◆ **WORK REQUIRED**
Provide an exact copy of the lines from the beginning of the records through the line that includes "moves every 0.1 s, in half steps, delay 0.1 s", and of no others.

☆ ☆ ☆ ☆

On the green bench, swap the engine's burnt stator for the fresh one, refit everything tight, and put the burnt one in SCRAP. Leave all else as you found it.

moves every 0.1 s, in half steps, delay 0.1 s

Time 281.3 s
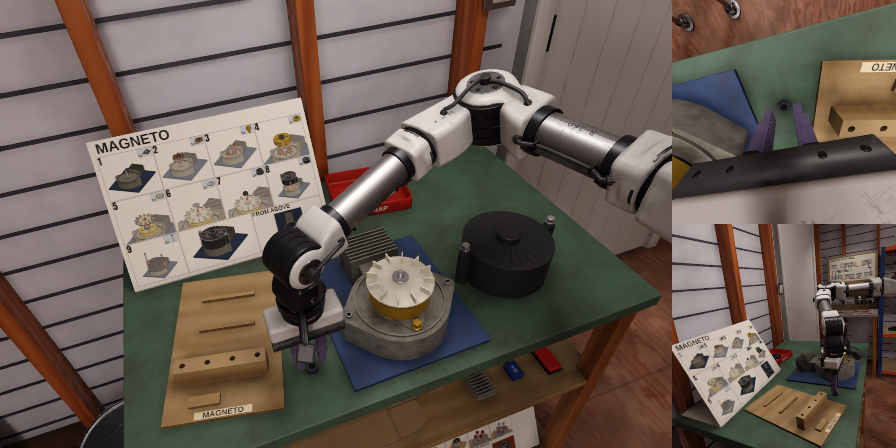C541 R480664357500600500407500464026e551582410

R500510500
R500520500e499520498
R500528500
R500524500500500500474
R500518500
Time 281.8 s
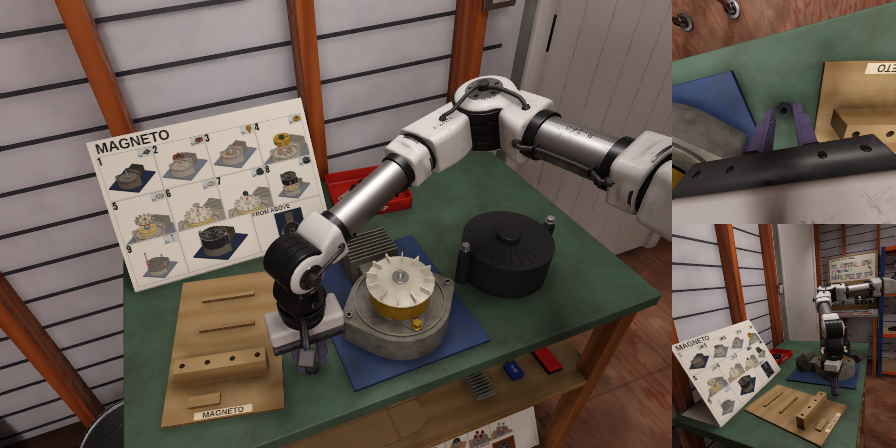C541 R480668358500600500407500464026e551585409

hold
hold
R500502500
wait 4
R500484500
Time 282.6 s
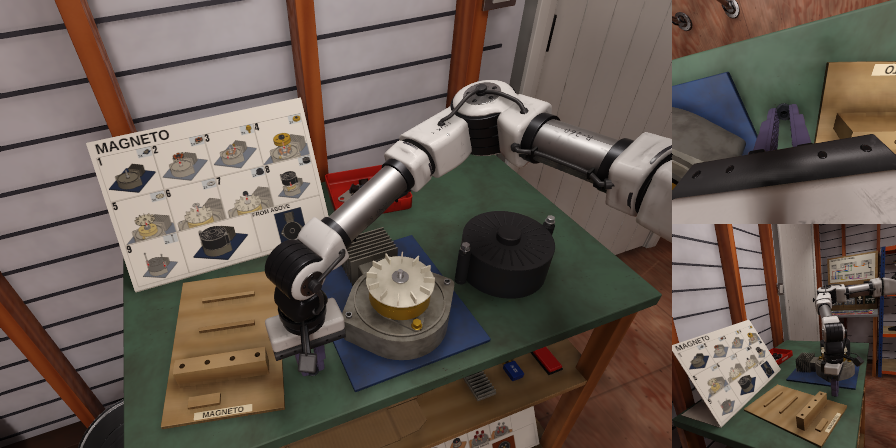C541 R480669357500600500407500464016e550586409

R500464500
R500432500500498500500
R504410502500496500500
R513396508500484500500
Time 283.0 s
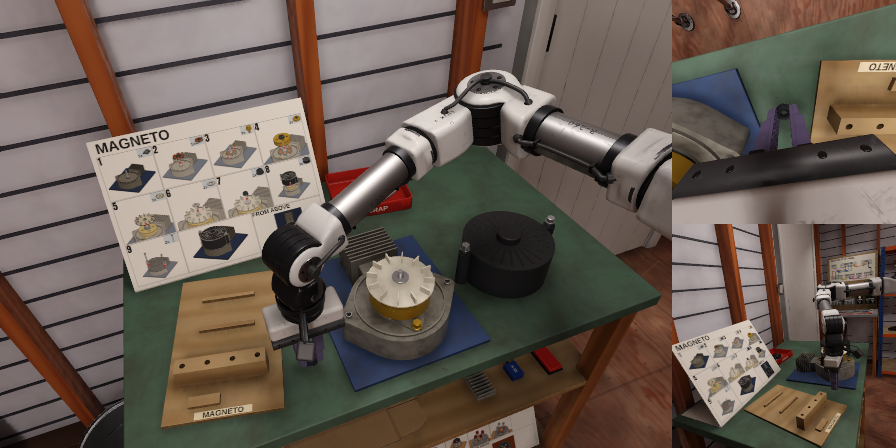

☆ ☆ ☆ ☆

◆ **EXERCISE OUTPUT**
On the green bench, swap the engine's burnt stator for the fresh one, refit everything tight, and put the burnt one in SCRAP. Leave all else as you found it.

moves every 0.1 s, in half steps, delay 0.1 s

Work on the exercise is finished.